The Middleware Writer takes two kinds of input and writes C++
code which can be used as part of a distributed application.
Input:
The two kinds of input are C++ include files and "Middle"
files. A Middle file is required as input; include files
are optional. The Middle language is something we made up
and is used to specify what gets written and how. Here is
an example of Middle code:
MessageManager
(vector<vector<double> >, map<string, double>)
(list<Account>, string [10])
//(vector<Account>, string [10])
}
The name you give, in this case, MessageManager, is used as the
name of the generated class.
After the name, you specify one or more lines as needed. The
program will write one or two methods based on each line. The
lines have the following general form:
(T1 [@AS @HI], T2 [@AS @HI], .... Tn [@AS @HI]) [@OUT @IN @MSGID.*]
Each line begins with a left paren. T1 through Tn are types and
should follow C++ syntax. The braces indicate that what is
contained in them is optional. Here are some more examples:
MessageManager
(double, string)
(long, long)
}
This will produce a class called MessageManager. Methods called
Send and Receive are written. The method prototypes would be:
int Send(Buffer*, const double, const string&);
int Receive(Buffer*, double&, string&);
int Send(Buffer*, const long, const long);
int Receive(Buffer*, long&, long&);
If instead you wrote:
MessageManager
(double, string) @OUT
(long, long) @OUT
}
only the Send methods will be written. By default both Send and
Receive methods are written. If you only want one of them, use @IN
or @OUT to tailor the output.
Sometimes one only needs to send a subset of a container. The
adaptive send option, @AS, is helpful in such circumstances.
This option is only applicable with container classes and makes
the most sense with a container that is sorted:
Message
(set<string> @AS, double)
}
In this example, the generated Send function would take a
set<string>::const_iterator and an integer count of how many
items to send. This is handy because it helps to avoid copying
a subset of the set into another container and then passing that
object to the generated code. @AS may only be used at the top
most level. In other words, this won't work:
Message
(vector<set<int> @AS >)
}
The @HI option stands for hinted insert. The sorted container classes: (multi)set, (multi)map and rb_tree have insert functions that take a hint. If you specify @HI, the generated code will use the insert function that takes a hint. This option can be easily misused. There are several things to consider:
Message
(set<int, greater<int> > @HI)
}
MsgManager
(set<int> @AS @HI)
}
And another:
MsgManager
(set<int, greater<int> >)
}
It is ok to use greater<> with containers, but you can't mix it
with @HI. For the time being @HI is only supported at the
top most level. So this won't work:
Nope
(vector<set<int> @HI >)
}
This option is strictly performance related. The tests we've done indicate using the hinted insert function cuts the elapsed time by 50%. (Those tests aren't comparing two versions of Receive(). They just time how long it takes to insert into a container with and without hinted insert.)
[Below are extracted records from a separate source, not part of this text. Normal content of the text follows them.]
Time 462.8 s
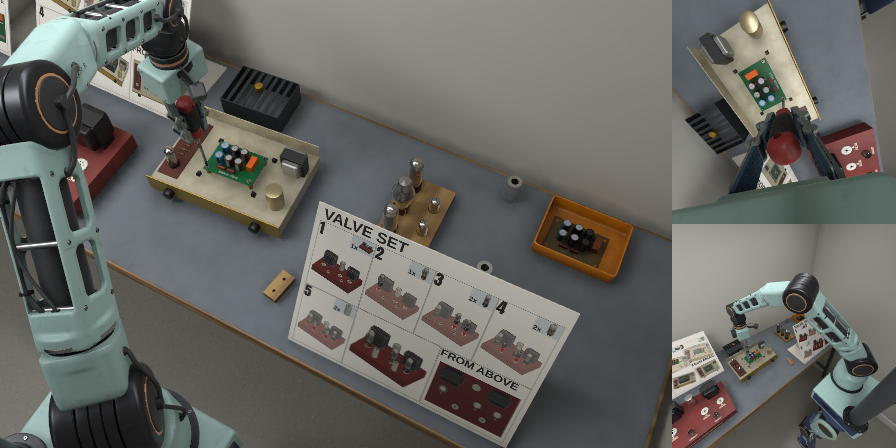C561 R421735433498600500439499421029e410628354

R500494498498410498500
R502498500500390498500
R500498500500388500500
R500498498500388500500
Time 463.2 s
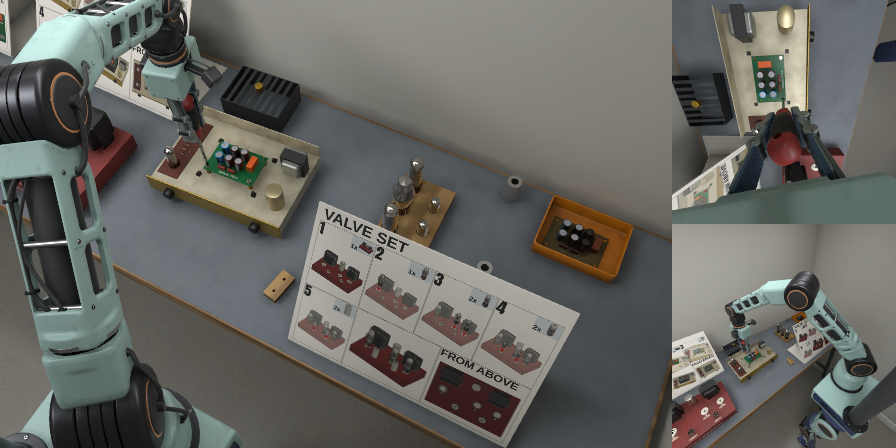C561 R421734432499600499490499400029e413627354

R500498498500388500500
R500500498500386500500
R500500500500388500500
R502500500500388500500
The options have to be in upper case. // or /* ... */ comments are acceptable in Middle code. A lone } is used to indicate the end of the construct.
The other kind of input is C++ include files. There are some restrictions in this area. We don't support:
We accept namespace definitions, but we don't organize types with
respect to namespaces. If you have two types with the same name
in different namespaces, we will flag that as an error. Template
support is coming along, but isn't finished. We don't support
template template arguments at this time.
Here is an example of an include file that is acceptable to
the program:
#ifndef MENU
#define MENU
#include <string>
#include <vector>
#include <iostream>
class Buffer;
namespace llama {
struct Base
{
Base() {}
int Send(Buffer*, int = 0) const; // These prototypes have to
int Receive(Buffer*); // be added to your code.
std::vector<std::string> baseFileNames;
};
short const INSERT = 301;
short const DELETE = 302;
class Derived : public Base
{
public:
Derived() {}
int Send(Buffer*, int = 0) const;
int Receive(Buffer*);
private:
short op[12];
unsigned int offset;
};
class FileInfo
{
public:
FileInfo()
{}
~FileInfo()
{}
friend struct FWKey;
int Send(Buffer*, int = 0) const;
int Receive(Buffer*);
void Reset();
private:
#ifdef SERVER_SIDE
short isnew;
long modTime;
#endif
std::string introducedFileName;
Derived parts;
};
struct FWKey
{
const std::string& operator() (const FileInfo* inst)
{
return inst->introducedFileName;
}
};
}
#endif
Given the above definitions we can write Middle code that uses
the types:
Messages
(rb_tree<FileInfo*, string, FWKey>)
(vector<Base*>, short)
}
Don't let the rb_tree throw you. We prefer using the red-black tree that underpins map<> to map<>. And so the program is able to work with it. Note that the Value precedes the Key argument.
There is one option that is invoked from include files. The #ifdef SERVER_SIDE line above is interpreted by the generator in a special way. This option requires some explaining.
Output:
A C++ class definition is returned as text on the screen.
Setup Instructions:
Two function prototypes have to be added to types that may
have instances sent/received:
int Send(Buffer*, int = 0) const;
int Receive(Buffer*);
It is your responsibility to add these to your code. The
function definitions will be produced by the Writer.
Depending on the type and how it is used, a method called
Reset may also be written. In that case the following
prototype is also needed.
void Reset();
The Send/Receive functions return 1 if successful or
0 if not.
If you sent header files as input, make sure those files are included prior to a generated file.
Warnings:
If you intend to use the generated output in a heterogenous
environment, you should take care with the sizeof's for the various
basic types. There is ongoing work among hardware companies and
C++ compiler vendors to reduce the difficulties in this area.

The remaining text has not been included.